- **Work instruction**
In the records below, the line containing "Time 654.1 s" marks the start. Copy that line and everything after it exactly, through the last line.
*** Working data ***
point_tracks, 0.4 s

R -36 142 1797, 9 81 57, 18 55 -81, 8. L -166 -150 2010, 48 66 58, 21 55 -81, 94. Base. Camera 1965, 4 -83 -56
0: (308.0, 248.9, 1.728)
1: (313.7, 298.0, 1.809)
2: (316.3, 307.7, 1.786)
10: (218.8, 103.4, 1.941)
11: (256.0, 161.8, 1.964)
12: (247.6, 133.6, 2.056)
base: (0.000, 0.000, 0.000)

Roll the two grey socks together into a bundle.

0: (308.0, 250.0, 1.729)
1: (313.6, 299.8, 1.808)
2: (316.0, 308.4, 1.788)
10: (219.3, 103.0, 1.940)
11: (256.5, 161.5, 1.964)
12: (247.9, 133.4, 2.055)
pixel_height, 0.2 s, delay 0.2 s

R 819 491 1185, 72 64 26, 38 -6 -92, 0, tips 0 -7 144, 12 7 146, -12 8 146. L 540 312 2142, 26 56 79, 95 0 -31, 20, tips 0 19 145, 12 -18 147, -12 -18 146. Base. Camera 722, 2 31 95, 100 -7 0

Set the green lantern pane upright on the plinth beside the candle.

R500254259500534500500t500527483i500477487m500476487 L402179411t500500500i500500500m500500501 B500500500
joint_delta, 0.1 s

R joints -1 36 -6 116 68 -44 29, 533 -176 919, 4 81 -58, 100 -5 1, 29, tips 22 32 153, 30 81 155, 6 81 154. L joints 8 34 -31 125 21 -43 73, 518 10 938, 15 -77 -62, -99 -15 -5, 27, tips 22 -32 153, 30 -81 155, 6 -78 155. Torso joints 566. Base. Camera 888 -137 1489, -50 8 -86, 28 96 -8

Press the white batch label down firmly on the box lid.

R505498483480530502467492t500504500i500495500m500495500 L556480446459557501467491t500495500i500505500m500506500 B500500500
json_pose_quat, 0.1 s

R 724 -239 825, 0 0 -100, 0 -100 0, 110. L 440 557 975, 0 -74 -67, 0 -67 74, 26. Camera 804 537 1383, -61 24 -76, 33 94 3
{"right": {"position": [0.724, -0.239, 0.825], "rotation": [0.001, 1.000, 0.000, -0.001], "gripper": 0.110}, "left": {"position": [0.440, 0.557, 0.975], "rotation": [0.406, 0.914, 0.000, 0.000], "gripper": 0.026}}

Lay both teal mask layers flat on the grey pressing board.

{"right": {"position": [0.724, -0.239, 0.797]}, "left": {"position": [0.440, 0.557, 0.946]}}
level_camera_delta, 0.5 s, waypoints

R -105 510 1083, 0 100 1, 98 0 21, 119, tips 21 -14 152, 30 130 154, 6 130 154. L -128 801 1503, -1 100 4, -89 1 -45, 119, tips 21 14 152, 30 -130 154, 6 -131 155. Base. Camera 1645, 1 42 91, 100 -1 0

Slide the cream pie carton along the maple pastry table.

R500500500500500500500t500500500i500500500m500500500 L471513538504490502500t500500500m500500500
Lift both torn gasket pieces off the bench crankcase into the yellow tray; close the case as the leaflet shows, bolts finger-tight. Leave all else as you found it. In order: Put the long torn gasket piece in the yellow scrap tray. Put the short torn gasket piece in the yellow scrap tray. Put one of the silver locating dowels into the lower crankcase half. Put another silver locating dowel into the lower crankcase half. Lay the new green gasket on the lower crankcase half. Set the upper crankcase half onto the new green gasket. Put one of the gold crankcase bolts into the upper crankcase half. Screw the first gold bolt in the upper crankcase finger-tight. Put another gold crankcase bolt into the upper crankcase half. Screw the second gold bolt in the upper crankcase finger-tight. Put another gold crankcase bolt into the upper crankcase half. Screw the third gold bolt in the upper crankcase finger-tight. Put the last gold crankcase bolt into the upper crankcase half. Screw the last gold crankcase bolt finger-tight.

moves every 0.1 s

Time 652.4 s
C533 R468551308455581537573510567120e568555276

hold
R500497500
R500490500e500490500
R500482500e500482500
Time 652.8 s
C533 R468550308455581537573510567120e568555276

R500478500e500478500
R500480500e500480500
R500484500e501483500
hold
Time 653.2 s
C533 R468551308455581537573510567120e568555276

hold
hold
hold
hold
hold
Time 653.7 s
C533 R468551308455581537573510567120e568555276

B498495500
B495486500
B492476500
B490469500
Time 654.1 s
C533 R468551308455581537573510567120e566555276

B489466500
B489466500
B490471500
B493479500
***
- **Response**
Time 654.1 s
C533 R468551308455581537573510567120e566555276

B489466500
B489466500
B490471500
B493479500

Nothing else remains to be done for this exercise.